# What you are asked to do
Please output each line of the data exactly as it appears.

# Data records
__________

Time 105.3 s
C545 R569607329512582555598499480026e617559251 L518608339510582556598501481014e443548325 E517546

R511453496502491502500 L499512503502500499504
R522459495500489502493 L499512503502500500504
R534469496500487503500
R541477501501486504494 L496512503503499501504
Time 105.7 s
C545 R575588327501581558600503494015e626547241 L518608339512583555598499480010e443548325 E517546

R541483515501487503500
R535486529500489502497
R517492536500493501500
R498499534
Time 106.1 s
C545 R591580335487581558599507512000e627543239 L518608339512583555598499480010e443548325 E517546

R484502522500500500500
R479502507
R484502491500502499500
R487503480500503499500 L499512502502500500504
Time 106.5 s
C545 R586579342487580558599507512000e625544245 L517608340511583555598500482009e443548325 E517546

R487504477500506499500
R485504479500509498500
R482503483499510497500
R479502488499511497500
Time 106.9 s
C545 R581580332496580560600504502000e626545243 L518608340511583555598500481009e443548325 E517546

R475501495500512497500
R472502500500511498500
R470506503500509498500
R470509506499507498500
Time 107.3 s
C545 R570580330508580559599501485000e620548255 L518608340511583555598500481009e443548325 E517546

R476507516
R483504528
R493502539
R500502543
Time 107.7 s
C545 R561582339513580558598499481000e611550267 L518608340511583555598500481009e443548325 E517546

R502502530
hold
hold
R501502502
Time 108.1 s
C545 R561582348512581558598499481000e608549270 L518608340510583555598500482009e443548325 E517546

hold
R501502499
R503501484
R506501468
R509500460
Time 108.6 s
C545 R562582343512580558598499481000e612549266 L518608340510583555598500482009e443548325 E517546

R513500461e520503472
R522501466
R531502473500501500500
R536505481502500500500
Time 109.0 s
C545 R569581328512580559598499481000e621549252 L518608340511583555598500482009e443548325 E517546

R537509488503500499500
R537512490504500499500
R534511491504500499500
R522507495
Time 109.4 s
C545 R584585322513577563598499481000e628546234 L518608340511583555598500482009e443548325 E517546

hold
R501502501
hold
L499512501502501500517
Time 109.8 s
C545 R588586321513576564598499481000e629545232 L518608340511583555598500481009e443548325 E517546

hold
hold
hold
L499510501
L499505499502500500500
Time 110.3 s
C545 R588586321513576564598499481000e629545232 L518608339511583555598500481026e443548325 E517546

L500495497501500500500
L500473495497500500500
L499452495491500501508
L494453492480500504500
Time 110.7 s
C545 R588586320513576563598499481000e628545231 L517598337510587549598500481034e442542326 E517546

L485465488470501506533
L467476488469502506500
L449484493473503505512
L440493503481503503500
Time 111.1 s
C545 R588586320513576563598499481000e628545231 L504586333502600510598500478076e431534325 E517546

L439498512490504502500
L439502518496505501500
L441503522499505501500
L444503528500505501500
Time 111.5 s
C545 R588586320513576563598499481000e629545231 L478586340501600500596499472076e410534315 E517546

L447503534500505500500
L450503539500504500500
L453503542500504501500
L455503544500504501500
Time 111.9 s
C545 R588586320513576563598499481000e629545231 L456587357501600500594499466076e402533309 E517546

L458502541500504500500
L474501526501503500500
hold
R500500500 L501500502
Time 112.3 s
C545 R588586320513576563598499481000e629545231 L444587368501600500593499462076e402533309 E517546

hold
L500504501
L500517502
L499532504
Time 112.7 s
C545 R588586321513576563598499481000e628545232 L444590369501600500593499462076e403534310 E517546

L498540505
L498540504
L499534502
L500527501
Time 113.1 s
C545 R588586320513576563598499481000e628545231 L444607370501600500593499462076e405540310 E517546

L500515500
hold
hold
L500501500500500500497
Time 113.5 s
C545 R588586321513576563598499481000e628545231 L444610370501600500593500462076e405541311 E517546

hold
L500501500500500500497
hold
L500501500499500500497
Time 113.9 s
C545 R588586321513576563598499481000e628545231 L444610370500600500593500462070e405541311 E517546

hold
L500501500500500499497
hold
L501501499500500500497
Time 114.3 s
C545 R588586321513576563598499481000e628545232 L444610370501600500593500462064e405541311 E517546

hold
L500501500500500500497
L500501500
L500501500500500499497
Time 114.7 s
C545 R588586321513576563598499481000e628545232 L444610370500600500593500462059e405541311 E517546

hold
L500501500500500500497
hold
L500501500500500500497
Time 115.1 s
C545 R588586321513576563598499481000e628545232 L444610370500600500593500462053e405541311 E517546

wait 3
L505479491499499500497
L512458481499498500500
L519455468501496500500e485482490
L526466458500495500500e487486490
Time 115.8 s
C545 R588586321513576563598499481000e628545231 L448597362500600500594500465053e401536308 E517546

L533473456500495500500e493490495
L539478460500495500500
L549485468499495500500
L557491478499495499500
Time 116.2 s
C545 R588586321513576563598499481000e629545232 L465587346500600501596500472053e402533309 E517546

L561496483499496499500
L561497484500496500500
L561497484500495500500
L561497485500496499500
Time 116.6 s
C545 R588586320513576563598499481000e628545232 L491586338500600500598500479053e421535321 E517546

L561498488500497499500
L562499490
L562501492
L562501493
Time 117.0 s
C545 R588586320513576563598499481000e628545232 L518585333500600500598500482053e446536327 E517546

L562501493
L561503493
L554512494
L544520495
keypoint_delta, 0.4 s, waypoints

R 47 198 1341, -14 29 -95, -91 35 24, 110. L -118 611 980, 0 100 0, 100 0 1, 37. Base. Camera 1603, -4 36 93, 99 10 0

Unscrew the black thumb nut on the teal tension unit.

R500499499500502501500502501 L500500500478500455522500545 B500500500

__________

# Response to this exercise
Time 105.3 s
C545 R569607329512582555598499480026e617559251 L518608339510582556598501481014e443548325 E517546

R511453496502491502500 L499512503502500499504
R522459495500489502493 L499512503502500500504
R534469496500487503500
R541477501501486504494 L496512503503499501504
Time 105.7 s
C545 R575588327501581558600503494015e626547241 L518608339512583555598499480010e443548325 E517546

R541483515501487503500
R535486529500489502497
R517492536500493501500
R498499534
Time 106.1 s
C545 R591580335487581558599507512000e627543239 L518608339512583555598499480010e443548325 E517546

R484502522500500500500
R479502507
R484502491500502499500
R487503480500503499500 L499512502502500500504
Time 106.5 s
C545 R586579342487580558599507512000e625544245 L517608340511583555598500482009e443548325 E517546

R487504477500506499500
R485504479500509498500
R482503483499510497500
R479502488499511497500
Time 106.9 s
C545 R581580332496580560600504502000e626545243 L518608340511583555598500481009e443548325 E517546

R475501495500512497500
R472502500500511498500
R470506503500509498500
R470509506499507498500
Time 107.3 s
C545 R570580330508580559599501485000e620548255 L518608340511583555598500481009e443548325 E517546

R476507516
R483504528
R493502539
R500502543
Time 107.7 s
C545 R561582339513580558598499481000e611550267 L518608340511583555598500481009e443548325 E517546

R502502530
hold
hold
R501502502
Time 108.1 s
C545 R561582348512581558598499481000e608549270 L518608340510583555598500482009e443548325 E517546

hold
R501502499
R503501484
R506501468
R509500460
Time 108.6 s
C545 R562582343512580558598499481000e612549266 L518608340510583555598500482009e443548325 E517546

R513500461e520503472
R522501466
R531502473500501500500
R536505481502500500500
Time 109.0 s
C545 R569581328512580559598499481000e621549252 L518608340511583555598500482009e443548325 E517546

R537509488503500499500
R537512490504500499500
R534511491504500499500
R522507495
Time 109.4 s
C545 R584585322513577563598499481000e628546234 L518608340511583555598500482009e443548325 E517546

hold
R501502501
hold
L499512501502501500517
Time 109.8 s
C545 R588586321513576564598499481000e629545232 L518608340511583555598500481009e443548325 E517546

hold
hold
hold
L499510501
L499505499502500500500
Time 110.3 s
C545 R588586321513576564598499481000e629545232 L518608339511583555598500481026e443548325 E517546

L500495497501500500500
L500473495497500500500
L499452495491500501508
L494453492480500504500
Time 110.7 s
C545 R588586320513576563598499481000e628545231 L517598337510587549598500481034e442542326 E517546

L485465488470501506533
L467476488469502506500
L449484493473503505512
L440493503481503503500
Time 111.1 s
C545 R588586320513576563598499481000e628545231 L504586333502600510598500478076e431534325 E517546

L439498512490504502500
L439502518496505501500
L441503522499505501500
L444503528500505501500
Time 111.5 s
C545 R588586320513576563598499481000e629545231 L478586340501600500596499472076e410534315 E517546

L447503534500505500500
L450503539500504500500
L453503542500504501500
L455503544500504501500
Time 111.9 s
C545 R588586320513576563598499481000e629545231 L456587357501600500594499466076e402533309 E517546

L458502541500504500500
L474501526501503500500
hold
R500500500 L501500502
Time 112.3 s
C545 R588586320513576563598499481000e629545231 L444587368501600500593499462076e402533309 E517546

hold
L500504501
L500517502
L499532504
Time 112.7 s
C545 R588586321513576563598499481000e628545232 L444590369501600500593499462076e403534310 E517546

L498540505
L498540504
L499534502
L500527501
Time 113.1 s
C545 R588586320513576563598499481000e628545231 L444607370501600500593499462076e405540310 E517546

L500515500
hold
hold
L500501500500500500497
Time 113.5 s
C545 R588586321513576563598499481000e628545231 L444610370501600500593500462076e405541311 E517546

hold
L500501500500500500497
hold
L500501500499500500497
Time 113.9 s
C545 R588586321513576563598499481000e628545231 L444610370500600500593500462070e405541311 E517546

hold
L500501500500500499497
hold
L501501499500500500497
Time 114.3 s
C545 R588586321513576563598499481000e628545232 L444610370501600500593500462064e405541311 E517546

hold
L500501500500500500497
L500501500
L500501500500500499497
Time 114.7 s
C545 R588586321513576563598499481000e628545232 L444610370500600500593500462059e405541311 E517546

hold
L500501500500500500497
hold
L500501500500500500497
Time 115.1 s
C545 R588586321513576563598499481000e628545232 L444610370500600500593500462053e405541311 E517546

wait 3
L505479491499499500497
L512458481499498500500
L519455468501496500500e485482490
L526466458500495500500e487486490
Time 115.8 s
C545 R588586321513576563598499481000e628545231 L448597362500600500594500465053e401536308 E517546

L533473456500495500500e493490495
L539478460500495500500
L549485468499495500500
L557491478499495499500
Time 116.2 s
C545 R588586321513576563598499481000e629545232 L465587346500600501596500472053e402533309 E517546

L561496483499496499500
L561497484500496500500
L561497484500495500500
L561497485500496499500
Time 116.6 s
C545 R588586320513576563598499481000e628545232 L491586338500600500598500479053e421535321 E517546

L561498488500497499500
L562499490
L562501492
L562501493
Time 117.0 s
C545 R588586320513576563598499481000e628545232 L518585333500600500598500482053e446536327 E517546

L562501493
L561503493
L554512494
L544520495
keypoint_delta, 0.4 s, waypoints

R 47 198 1341, -14 29 -95, -91 35 24, 110. L -118 611 980, 0 100 0, 100 0 1, 37. Base. Camera 1603, -4 36 93, 99 10 0

Unscrew the black thumb nut on the teal tension unit.

R500499499500502501500502501 L500500500478500455522500545 B500500500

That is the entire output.